What is a Sexual Offences Court? 

Sexual offences courts are special court rooms that only deal with sexual offences such as rape. They provide special services and support to rape survivors and other witnesses.

In 2013, a new Sexual Offences Court model was developed that sets out the requirements of sexual offences courts such as the need for specially trained personnel including prosecutors, court supporters and magistrates.

The infrastructure of sexual offences courts must be designed in such a way that the survivor does not suffer secondary trauma from being in the court building as it can be very traumatising for a survivor to share a waiting area, or even to walk past the perpetrator prior to testifying, for example. The Sexual Offences Court model also stipulates the need for a special court room with a separate testifying room with CCTV equipment so that children and other vulnerable witnesses can testify and not have to see the perpetrator while they talk about what happened.

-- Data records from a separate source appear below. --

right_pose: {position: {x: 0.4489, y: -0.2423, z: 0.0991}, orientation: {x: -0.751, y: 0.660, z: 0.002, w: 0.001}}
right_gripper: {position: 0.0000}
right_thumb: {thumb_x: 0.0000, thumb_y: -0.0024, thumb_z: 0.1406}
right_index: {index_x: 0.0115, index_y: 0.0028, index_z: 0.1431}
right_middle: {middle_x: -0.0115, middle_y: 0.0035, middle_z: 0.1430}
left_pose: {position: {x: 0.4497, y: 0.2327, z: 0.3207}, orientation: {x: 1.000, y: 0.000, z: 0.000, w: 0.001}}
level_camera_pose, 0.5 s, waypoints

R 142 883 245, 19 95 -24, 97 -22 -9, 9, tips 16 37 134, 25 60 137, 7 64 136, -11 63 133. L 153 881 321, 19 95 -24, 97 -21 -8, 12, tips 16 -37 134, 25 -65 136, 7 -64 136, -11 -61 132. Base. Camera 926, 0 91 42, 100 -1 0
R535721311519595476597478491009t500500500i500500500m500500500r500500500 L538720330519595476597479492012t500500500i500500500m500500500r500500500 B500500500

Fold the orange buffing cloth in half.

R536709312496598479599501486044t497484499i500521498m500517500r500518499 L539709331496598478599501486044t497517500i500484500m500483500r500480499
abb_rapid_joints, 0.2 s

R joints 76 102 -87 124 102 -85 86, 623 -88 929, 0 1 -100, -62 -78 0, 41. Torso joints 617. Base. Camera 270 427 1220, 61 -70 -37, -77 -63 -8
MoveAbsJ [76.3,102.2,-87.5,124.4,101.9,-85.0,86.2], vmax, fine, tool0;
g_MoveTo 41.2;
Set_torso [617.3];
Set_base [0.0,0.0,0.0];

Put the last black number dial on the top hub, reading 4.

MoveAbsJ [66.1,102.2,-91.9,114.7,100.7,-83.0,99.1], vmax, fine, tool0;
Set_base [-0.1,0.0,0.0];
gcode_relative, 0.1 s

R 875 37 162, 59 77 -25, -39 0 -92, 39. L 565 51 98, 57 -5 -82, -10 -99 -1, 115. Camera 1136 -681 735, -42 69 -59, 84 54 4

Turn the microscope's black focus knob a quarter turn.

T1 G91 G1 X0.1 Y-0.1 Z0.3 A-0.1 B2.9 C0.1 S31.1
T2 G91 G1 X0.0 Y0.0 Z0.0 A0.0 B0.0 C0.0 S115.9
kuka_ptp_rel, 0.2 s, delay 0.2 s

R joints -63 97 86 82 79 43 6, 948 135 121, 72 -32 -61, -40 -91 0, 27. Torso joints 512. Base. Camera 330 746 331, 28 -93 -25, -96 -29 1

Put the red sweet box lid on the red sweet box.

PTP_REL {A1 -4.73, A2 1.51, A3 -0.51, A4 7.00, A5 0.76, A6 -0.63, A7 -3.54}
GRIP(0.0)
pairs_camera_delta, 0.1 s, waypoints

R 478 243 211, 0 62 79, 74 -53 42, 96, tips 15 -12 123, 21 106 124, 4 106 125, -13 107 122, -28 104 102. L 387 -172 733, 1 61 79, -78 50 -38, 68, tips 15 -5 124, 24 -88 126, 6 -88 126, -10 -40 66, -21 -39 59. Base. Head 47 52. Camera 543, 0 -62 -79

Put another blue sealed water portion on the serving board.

Why sexual offences courts are important:

These courts are important as they are sensitive to the survivor and help to:

  • make the trauma of a survivor much less
  • speed up cases so they are completed more quickly
  • make better court decisions or judgements because the people working in these courts are experts that are very skilled and experienced
  • give more people hope that reporting rape will work out well, so more rape survivors will report their cases to the police
  • get more convictions and send more perpetrators to jail

In pursuit of this goal, the Rape Survivors’ Justice Campaign has focused on the roll out of specialised sexual offences courts as well as the criteria for defining these courts and the laws that govern and regulate the establishment and functioning of these courts. We plan to implement a lobbying, advocacy and digital media strategy that will see government roll out ten new sexual offences courts per year over the next three years.